The majority of industries contributed gains, said Julia Pollak, chief economist at ZipRecruiter. "The private sector has now recovered 99 percent of the jobs lost in the pandemic; the public sector only 58 percent," she said.

She added that job gains in May were almost double the monthly average job gain before the pandemic. "And job gains would have been even higher were they not restrained by tight labor supply."

Frankiewicz said that at ManpowerGroup, employers continue to be bullish on hiring across sectors, especially among large enterprises, and with technology skills among the most in demand. "When you look at the overall labor landscape, it's clear that the empowered worker is still in the driver's seat of employment," she said.

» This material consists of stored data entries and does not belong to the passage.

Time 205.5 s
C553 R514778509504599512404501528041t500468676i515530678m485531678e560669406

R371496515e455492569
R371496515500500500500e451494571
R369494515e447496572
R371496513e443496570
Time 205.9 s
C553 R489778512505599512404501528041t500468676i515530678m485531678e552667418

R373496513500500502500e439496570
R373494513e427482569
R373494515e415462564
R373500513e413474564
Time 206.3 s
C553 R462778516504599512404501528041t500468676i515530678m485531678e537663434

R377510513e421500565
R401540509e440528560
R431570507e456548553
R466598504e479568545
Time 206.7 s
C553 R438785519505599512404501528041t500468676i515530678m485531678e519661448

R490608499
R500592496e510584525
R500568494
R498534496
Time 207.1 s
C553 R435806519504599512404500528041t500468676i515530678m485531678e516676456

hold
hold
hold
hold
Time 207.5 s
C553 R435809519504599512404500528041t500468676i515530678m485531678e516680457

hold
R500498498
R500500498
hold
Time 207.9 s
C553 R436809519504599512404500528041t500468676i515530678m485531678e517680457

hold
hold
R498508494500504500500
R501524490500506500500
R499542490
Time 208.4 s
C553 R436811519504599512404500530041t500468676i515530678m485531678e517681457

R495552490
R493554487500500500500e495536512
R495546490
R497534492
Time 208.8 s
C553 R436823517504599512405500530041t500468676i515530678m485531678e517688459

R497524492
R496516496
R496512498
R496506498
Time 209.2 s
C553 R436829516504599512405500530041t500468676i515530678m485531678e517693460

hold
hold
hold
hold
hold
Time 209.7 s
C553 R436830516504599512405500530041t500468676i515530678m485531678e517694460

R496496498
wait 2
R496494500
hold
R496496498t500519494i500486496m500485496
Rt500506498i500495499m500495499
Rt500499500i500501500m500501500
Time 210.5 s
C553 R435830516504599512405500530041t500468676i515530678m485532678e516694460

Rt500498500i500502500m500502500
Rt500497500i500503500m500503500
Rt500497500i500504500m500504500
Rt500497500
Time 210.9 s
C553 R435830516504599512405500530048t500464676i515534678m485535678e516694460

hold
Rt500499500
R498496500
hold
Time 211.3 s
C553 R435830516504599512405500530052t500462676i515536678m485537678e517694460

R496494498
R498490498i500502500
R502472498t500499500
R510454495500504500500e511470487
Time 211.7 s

Job postings on ZipRecruiter rose 3 percent in May. Pollak said that businesses are hiring both to replace turnover and expand headcount but held back by high turnover and persistent labor shortages.

Unemployment Stays Flat

The unemployment rate held at 3.6 percent for the third straight month. A more encompassing measure of unemployment that accounts for those not looking for jobs and those holding part-time positions for economic reasons moved slightly higher to 7.1 percent.

"While the unemployment rate didn't improve, the underlying data was healthy, showing a rise in labor force participation and a negligible change in unemployment levels," Zhao said.

The labor force participation rate, which measures the share of the population working or looking for work, ticked up to 62.3 percent from 62.2 percent in April, a sign that bountiful jobs and higher wages are slowly luring people back to work.

"Job gains would have been even higher were it not for the decline in labor force participation caused by the pandemic," Pollak said. "Labor force participation rates have recovered for teenagers and the prime-age population, but are still almost 3.5 percentage points lower than before the pandemic for workers aged 20-24 and those over age 55."

Strong demand continues to pull workers back into employment, Bunker said. "Unemployed workers also continue to find work, as the job-finding rate for these workers rose in May and remains higher than its pre-pandemic average. And while more workers are getting jobs, the data show no sign of a pick-up in layoffs."

Wage Growth Eases

Wages continued to climb last month, though at a slower pace. Competition for workers amid a severe labor shortage has driven up annual wage increases above 5 percent every month of this year. By contrast, wage gains averaged 3.2 percent in the 12 months to February 2020.

"Average hourly earnings grew 5.2 percent year-over-year in May, slowing from 5.5 percent in April," Zhao said. "While the slowdown may not be welcome news to workers, it is a signal that inflation may moderate as monetary policy continues to tighten. Accelerating wage growth would raise concerns of a wage-price spiral."

Pollak said that year-over-year wage growth in leisure and hospitality has now been over 10 percent for 10 straight months. Frontline workers in that industry are experiencing particularly rapid growth of 11.8 percent. "Further recovery in labor force participation is likely to take the boil off wage growth," she said.